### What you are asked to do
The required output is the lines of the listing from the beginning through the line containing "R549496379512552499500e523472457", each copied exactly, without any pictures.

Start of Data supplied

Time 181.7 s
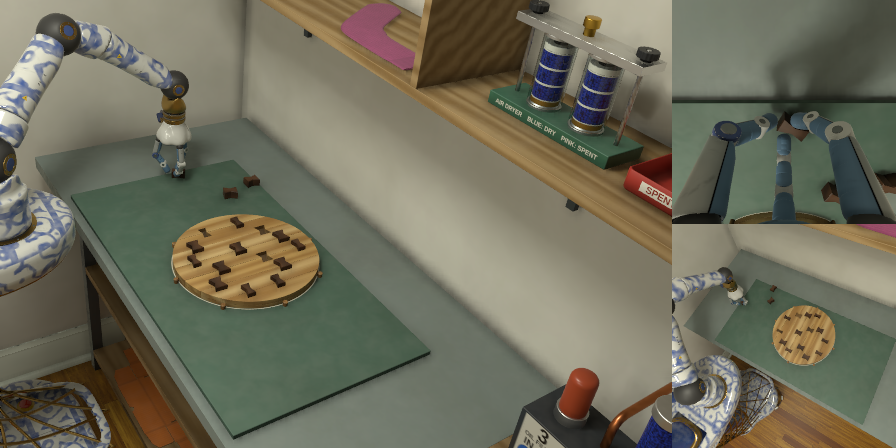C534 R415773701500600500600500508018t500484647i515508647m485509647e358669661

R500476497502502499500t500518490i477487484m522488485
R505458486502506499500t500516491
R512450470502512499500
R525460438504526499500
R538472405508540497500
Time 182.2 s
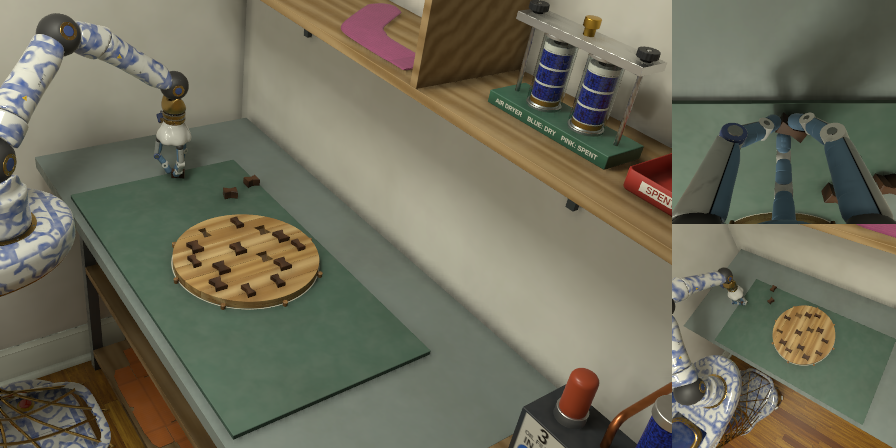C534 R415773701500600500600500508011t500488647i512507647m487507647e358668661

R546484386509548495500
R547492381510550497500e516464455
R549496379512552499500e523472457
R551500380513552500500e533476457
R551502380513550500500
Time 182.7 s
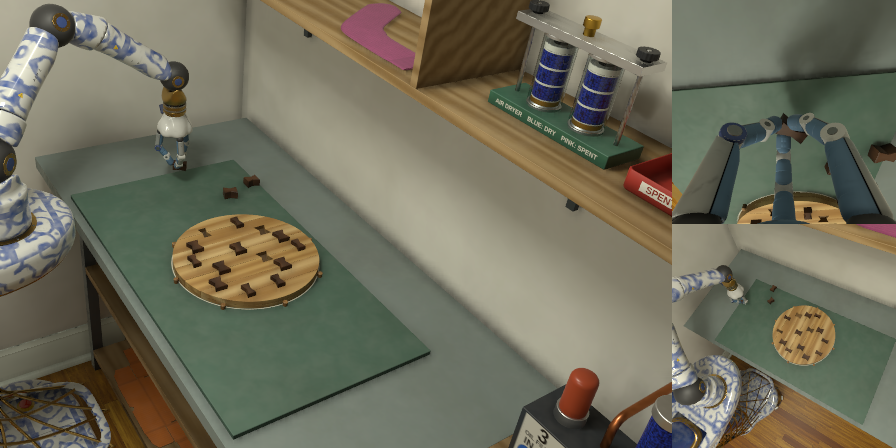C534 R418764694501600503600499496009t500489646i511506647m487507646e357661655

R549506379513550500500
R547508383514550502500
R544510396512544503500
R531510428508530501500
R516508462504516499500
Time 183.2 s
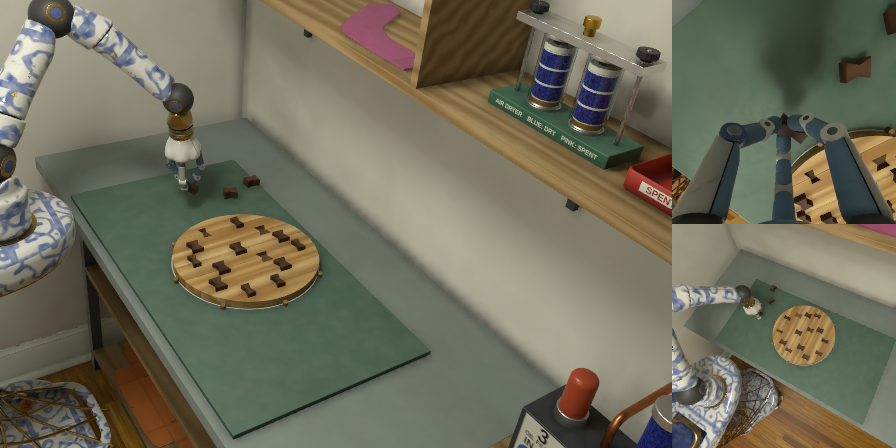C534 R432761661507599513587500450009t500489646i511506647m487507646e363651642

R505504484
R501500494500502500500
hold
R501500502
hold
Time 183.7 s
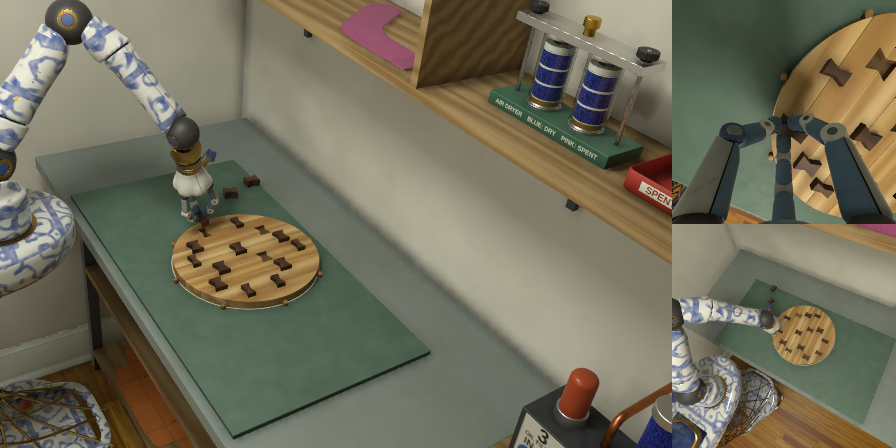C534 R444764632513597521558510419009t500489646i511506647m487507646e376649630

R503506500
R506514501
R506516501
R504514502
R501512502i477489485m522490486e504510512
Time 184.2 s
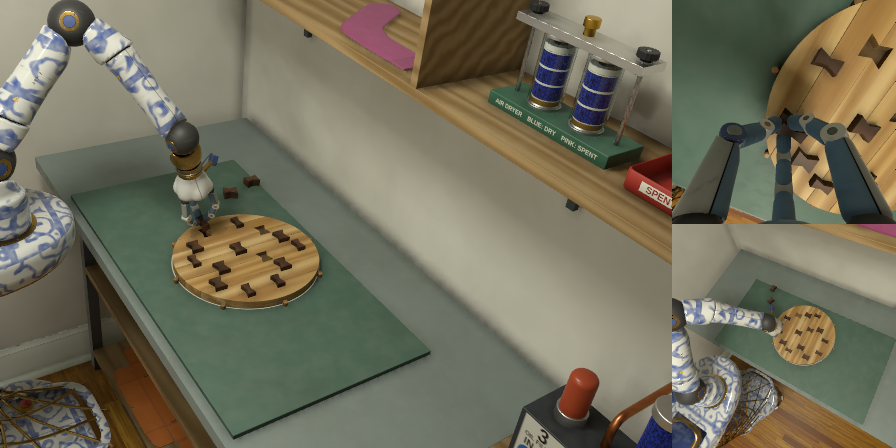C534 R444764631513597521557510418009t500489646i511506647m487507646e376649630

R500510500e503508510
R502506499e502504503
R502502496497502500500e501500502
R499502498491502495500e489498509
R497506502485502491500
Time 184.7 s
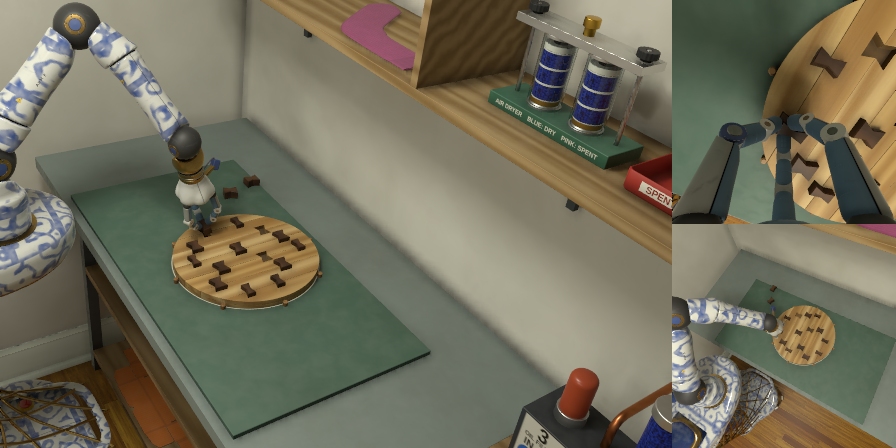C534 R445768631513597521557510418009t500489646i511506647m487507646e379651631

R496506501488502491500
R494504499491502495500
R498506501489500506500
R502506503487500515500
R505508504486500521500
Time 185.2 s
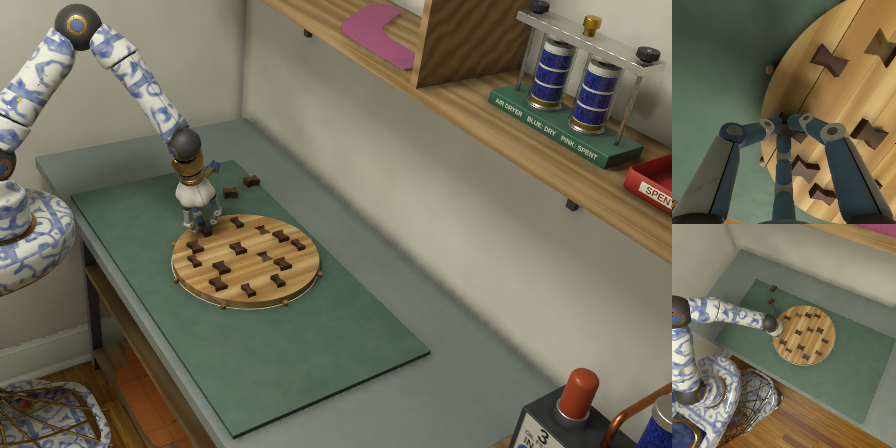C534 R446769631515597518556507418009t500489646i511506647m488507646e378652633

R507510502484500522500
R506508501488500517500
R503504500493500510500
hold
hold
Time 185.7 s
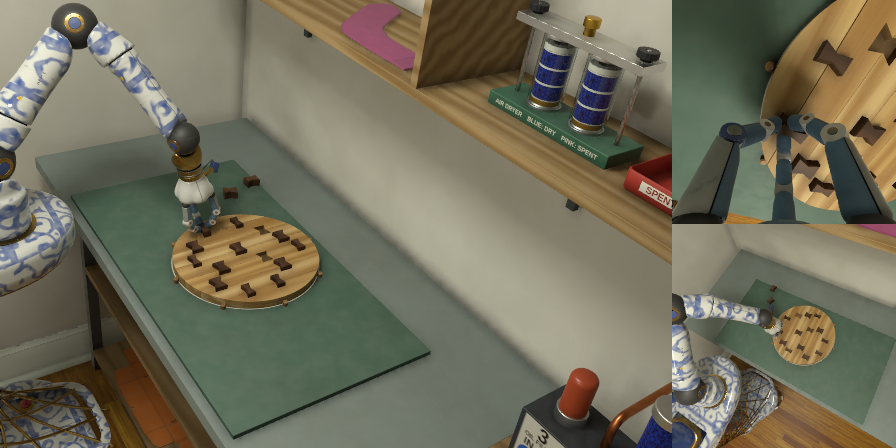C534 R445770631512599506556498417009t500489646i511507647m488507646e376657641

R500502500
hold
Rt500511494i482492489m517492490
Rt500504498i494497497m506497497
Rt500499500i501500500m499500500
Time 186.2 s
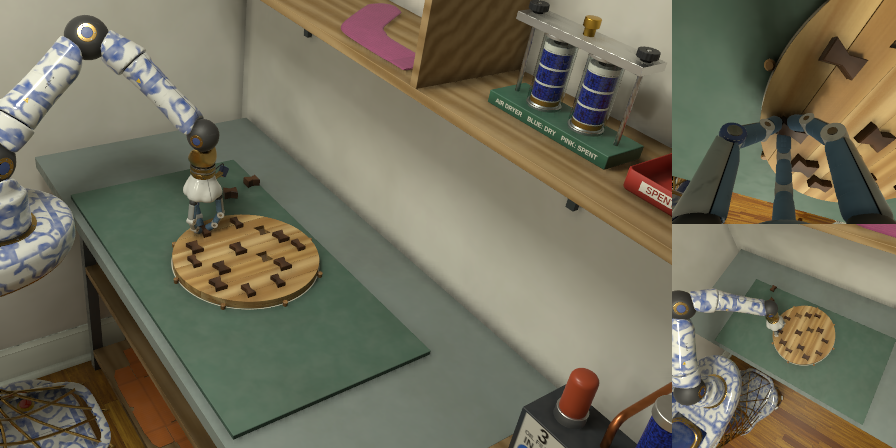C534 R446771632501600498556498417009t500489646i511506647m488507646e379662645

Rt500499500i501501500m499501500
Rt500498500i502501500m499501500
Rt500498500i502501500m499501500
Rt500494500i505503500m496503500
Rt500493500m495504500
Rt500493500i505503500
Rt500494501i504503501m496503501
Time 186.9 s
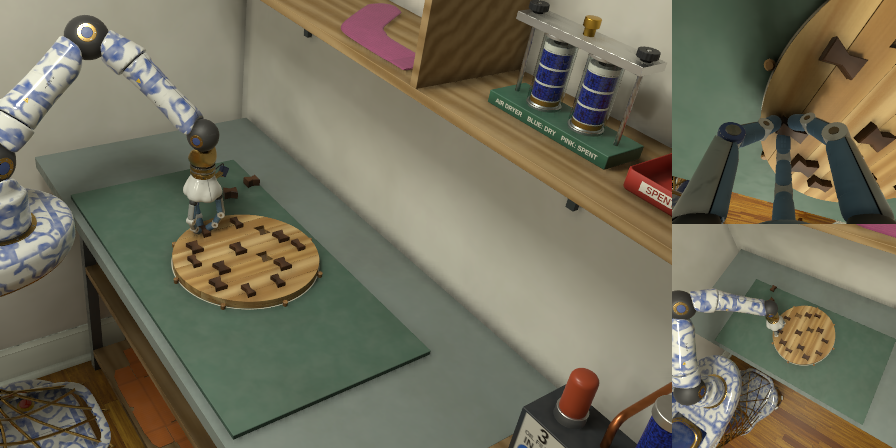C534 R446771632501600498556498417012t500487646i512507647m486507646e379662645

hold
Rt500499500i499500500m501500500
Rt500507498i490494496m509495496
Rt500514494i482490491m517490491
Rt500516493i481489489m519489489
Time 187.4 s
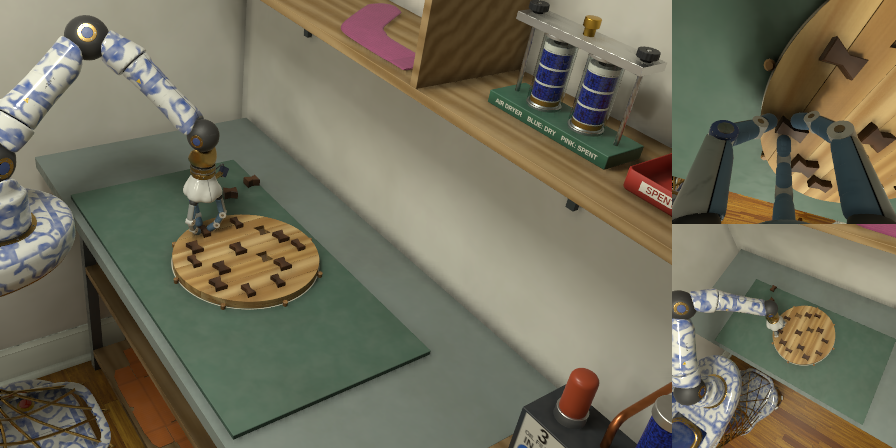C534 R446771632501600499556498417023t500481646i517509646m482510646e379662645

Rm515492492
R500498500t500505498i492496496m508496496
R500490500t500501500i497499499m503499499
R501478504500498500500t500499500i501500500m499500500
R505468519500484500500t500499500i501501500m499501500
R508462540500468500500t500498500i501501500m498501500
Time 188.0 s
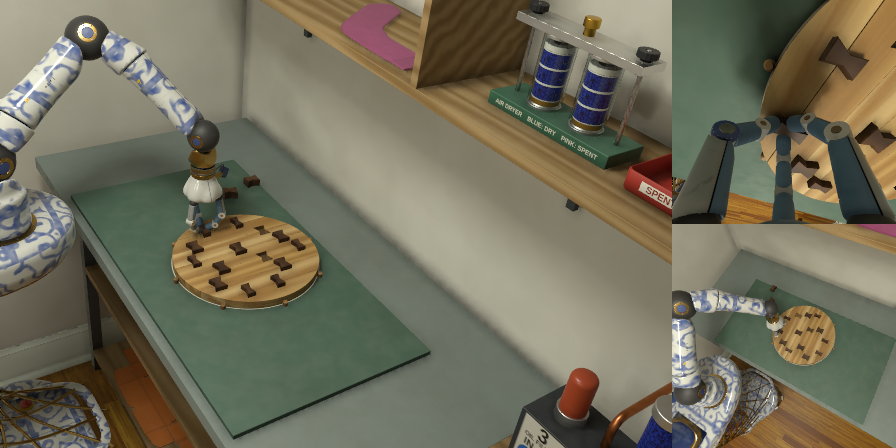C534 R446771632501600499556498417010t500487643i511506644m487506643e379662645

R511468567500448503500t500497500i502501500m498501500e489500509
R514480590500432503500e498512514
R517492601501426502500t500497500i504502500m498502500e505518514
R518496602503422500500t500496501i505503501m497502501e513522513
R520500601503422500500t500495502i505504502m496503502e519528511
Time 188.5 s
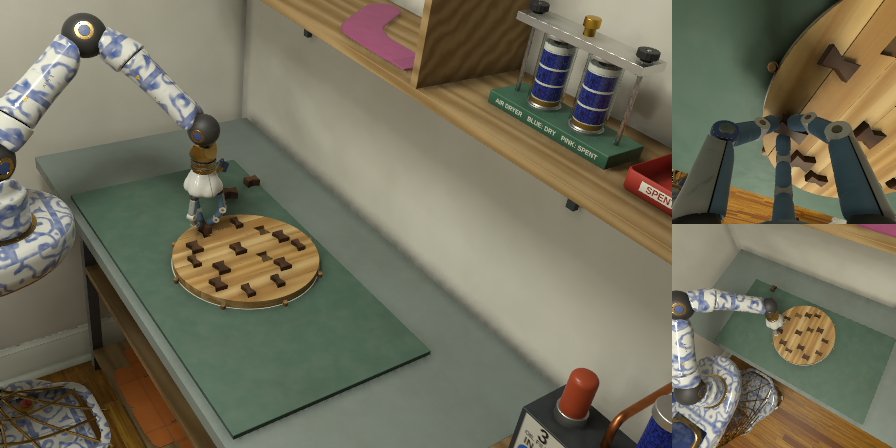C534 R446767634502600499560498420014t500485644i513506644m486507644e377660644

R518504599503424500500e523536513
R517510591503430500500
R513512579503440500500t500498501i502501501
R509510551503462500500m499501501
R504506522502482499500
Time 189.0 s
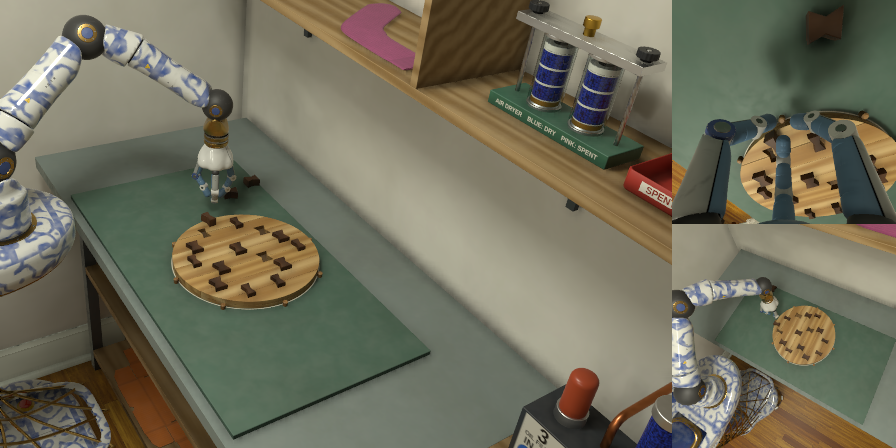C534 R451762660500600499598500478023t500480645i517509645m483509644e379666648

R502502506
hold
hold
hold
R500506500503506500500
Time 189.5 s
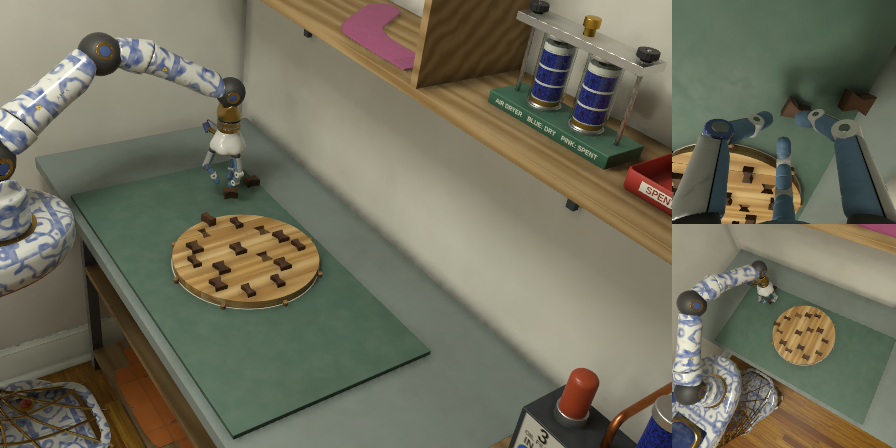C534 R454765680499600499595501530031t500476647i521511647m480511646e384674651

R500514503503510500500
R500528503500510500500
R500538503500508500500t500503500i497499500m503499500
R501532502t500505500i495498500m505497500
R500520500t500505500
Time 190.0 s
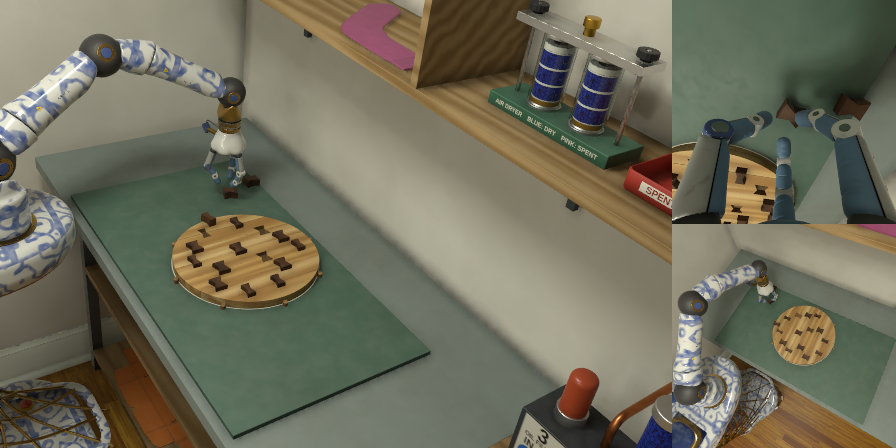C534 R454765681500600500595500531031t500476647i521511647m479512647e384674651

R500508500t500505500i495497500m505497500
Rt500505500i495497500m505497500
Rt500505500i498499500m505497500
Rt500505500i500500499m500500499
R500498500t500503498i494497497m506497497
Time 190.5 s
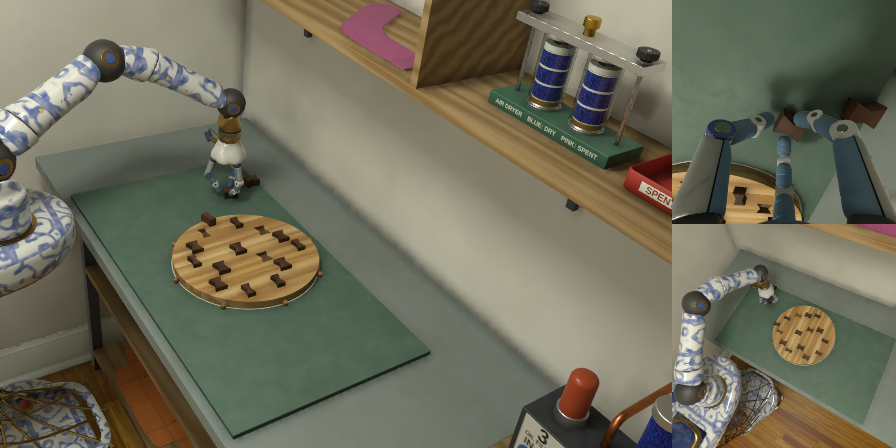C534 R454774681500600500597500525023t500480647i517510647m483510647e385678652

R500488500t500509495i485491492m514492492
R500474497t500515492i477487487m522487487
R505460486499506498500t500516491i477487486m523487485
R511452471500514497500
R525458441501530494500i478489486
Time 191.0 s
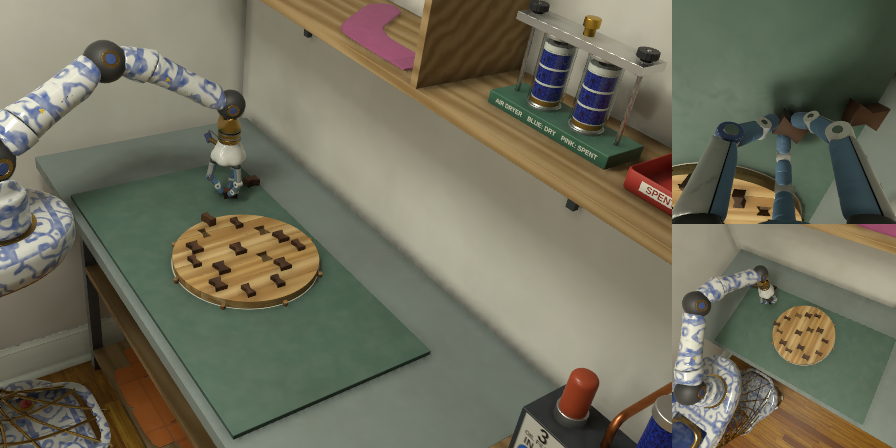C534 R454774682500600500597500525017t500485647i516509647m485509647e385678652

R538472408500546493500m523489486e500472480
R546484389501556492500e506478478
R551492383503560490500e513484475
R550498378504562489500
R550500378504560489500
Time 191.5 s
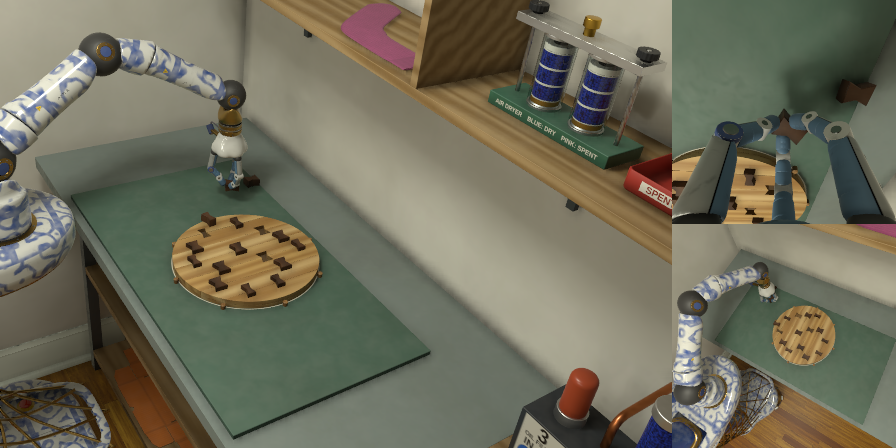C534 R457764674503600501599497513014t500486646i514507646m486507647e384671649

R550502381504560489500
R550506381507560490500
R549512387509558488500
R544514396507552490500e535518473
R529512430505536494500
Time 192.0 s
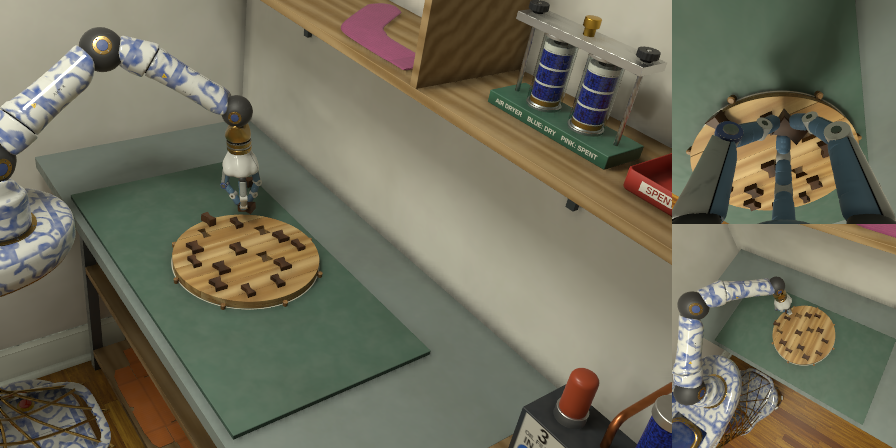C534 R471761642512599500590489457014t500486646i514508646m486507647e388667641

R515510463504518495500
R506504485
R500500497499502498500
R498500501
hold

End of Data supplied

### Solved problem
Time 181.7 s
C534 R415773701500600500600500508018t500484647i515508647m485509647e358669661

R500476497502502499500t500518490i477487484m522488485
R505458486502506499500t500516491
R512450470502512499500
R525460438504526499500
R538472405508540497500
Time 182.2 s
C534 R415773701500600500600500508011t500488647i512507647m487507647e358668661

R546484386509548495500
R547492381510550497500e516464455
R549496379512552499500e523472457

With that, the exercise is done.